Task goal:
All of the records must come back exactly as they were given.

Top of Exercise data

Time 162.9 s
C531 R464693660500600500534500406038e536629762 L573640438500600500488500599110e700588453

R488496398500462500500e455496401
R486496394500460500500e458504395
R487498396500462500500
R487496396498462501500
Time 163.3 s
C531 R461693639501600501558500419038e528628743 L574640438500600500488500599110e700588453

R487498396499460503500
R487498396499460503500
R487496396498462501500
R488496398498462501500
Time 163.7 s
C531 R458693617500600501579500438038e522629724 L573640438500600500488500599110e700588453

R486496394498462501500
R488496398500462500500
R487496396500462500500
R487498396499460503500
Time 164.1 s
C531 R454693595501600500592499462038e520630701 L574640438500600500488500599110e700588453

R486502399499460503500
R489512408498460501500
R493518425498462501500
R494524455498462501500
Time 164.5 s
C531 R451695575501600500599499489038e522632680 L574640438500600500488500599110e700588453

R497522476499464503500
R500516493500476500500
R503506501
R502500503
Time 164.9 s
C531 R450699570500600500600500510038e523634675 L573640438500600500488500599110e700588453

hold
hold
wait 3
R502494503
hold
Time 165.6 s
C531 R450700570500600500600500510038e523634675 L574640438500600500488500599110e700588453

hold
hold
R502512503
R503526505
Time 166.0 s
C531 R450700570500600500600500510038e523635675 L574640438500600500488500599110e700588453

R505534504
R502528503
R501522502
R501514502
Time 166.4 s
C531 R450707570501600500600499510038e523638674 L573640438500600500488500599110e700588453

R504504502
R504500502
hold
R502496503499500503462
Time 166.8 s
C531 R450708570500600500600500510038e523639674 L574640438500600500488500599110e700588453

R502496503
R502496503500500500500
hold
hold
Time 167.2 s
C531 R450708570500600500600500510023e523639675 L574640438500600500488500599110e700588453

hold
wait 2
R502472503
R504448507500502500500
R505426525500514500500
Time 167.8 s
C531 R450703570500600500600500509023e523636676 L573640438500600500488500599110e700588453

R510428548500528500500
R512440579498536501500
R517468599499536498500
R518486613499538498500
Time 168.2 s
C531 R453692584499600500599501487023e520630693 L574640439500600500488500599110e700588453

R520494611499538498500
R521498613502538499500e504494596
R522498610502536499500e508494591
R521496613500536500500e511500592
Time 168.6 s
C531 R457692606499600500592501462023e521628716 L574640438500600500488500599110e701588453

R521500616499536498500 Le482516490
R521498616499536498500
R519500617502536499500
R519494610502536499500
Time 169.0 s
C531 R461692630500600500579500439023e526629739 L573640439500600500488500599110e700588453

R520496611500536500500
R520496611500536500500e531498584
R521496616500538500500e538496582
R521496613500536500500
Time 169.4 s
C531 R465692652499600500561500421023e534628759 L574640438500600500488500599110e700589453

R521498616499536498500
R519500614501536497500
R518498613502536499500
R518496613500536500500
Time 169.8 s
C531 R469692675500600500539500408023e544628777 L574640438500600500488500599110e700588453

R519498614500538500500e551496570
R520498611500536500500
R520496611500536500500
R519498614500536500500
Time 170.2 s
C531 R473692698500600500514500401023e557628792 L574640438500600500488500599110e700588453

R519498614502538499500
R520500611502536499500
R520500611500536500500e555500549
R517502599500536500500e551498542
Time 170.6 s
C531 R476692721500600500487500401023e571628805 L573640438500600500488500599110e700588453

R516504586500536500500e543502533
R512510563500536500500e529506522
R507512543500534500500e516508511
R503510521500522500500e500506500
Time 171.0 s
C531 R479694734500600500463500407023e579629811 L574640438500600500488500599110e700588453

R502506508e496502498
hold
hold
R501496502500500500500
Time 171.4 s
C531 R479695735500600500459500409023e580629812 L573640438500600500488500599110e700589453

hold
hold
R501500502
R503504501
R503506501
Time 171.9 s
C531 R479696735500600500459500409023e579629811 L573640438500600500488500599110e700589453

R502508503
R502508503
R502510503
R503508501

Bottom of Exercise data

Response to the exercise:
Time 162.9 s
C531 R464693660500600500534500406038e536629762 L573640438500600500488500599110e700588453

R488496398500462500500e455496401
R486496394500460500500e458504395
R487498396500462500500
R487496396498462501500
Time 163.3 s
C531 R461693639501600501558500419038e528628743 L574640438500600500488500599110e700588453

R487498396499460503500
R487498396499460503500
R487496396498462501500
R488496398498462501500
Time 163.7 s
C531 R458693617500600501579500438038e522629724 L573640438500600500488500599110e700588453

R486496394498462501500
R488496398500462500500
R487496396500462500500
R487498396499460503500
Time 164.1 s
C531 R454693595501600500592499462038e520630701 L574640438500600500488500599110e700588453

R486502399499460503500
R489512408498460501500
R493518425498462501500
R494524455498462501500
Time 164.5 s
C531 R451695575501600500599499489038e522632680 L574640438500600500488500599110e700588453

R497522476499464503500
R500516493500476500500
R503506501
R502500503
Time 164.9 s
C531 R450699570500600500600500510038e523634675 L573640438500600500488500599110e700588453

hold
hold
wait 3
R502494503
hold
Time 165.6 s
C531 R450700570500600500600500510038e523634675 L574640438500600500488500599110e700588453

hold
hold
R502512503
R503526505
Time 166.0 s
C531 R450700570500600500600500510038e523635675 L574640438500600500488500599110e700588453

R505534504
R502528503
R501522502
R501514502
Time 166.4 s
C531 R450707570501600500600499510038e523638674 L573640438500600500488500599110e700588453

R504504502
R504500502
hold
R502496503499500503462
Time 166.8 s
C531 R450708570500600500600500510038e523639674 L574640438500600500488500599110e700588453

R502496503
R502496503500500500500
hold
hold
Time 167.2 s
C531 R450708570500600500600500510023e523639675 L574640438500600500488500599110e700588453

hold
wait 2
R502472503
R504448507500502500500
R505426525500514500500
Time 167.8 s
C531 R450703570500600500600500509023e523636676 L573640438500600500488500599110e700588453

R510428548500528500500
R512440579498536501500
R517468599499536498500
R518486613499538498500
Time 168.2 s
C531 R453692584499600500599501487023e520630693 L574640439500600500488500599110e700588453

R520494611499538498500
R521498613502538499500e504494596
R522498610502536499500e508494591
R521496613500536500500e511500592
Time 168.6 s
C531 R457692606499600500592501462023e521628716 L574640438500600500488500599110e701588453

R521500616499536498500 Le482516490
R521498616499536498500
R519500617502536499500
R519494610502536499500
Time 169.0 s
C531 R461692630500600500579500439023e526629739 L573640439500600500488500599110e700588453

R520496611500536500500
R520496611500536500500e531498584
R521496616500538500500e538496582
R521496613500536500500
Time 169.4 s
C531 R465692652499600500561500421023e534628759 L574640438500600500488500599110e700589453

R521498616499536498500
R519500614501536497500
R518498613502536499500
R518496613500536500500
Time 169.8 s
C531 R469692675500600500539500408023e544628777 L574640438500600500488500599110e700588453

R519498614500538500500e551496570
R520498611500536500500
R520496611500536500500
R519498614500536500500
Time 170.2 s
C531 R473692698500600500514500401023e557628792 L574640438500600500488500599110e700588453

R519498614502538499500
R520500611502536499500
R520500611500536500500e555500549
R517502599500536500500e551498542
Time 170.6 s
C531 R476692721500600500487500401023e571628805 L573640438500600500488500599110e700588453

R516504586500536500500e543502533
R512510563500536500500e529506522
R507512543500534500500e516508511
R503510521500522500500e500506500
Time 171.0 s
C531 R479694734500600500463500407023e579629811 L574640438500600500488500599110e700588453

R502506508e496502498
hold
hold
R501496502500500500500
Time 171.4 s
C531 R479695735500600500459500409023e580629812 L573640438500600500488500599110e700589453

hold
hold
R501500502
R503504501
R503506501
Time 171.9 s
C531 R479696735500600500459500409023e579629811 L573640438500600500488500599110e700589453

R502508503
R502508503
R502510503
R503508501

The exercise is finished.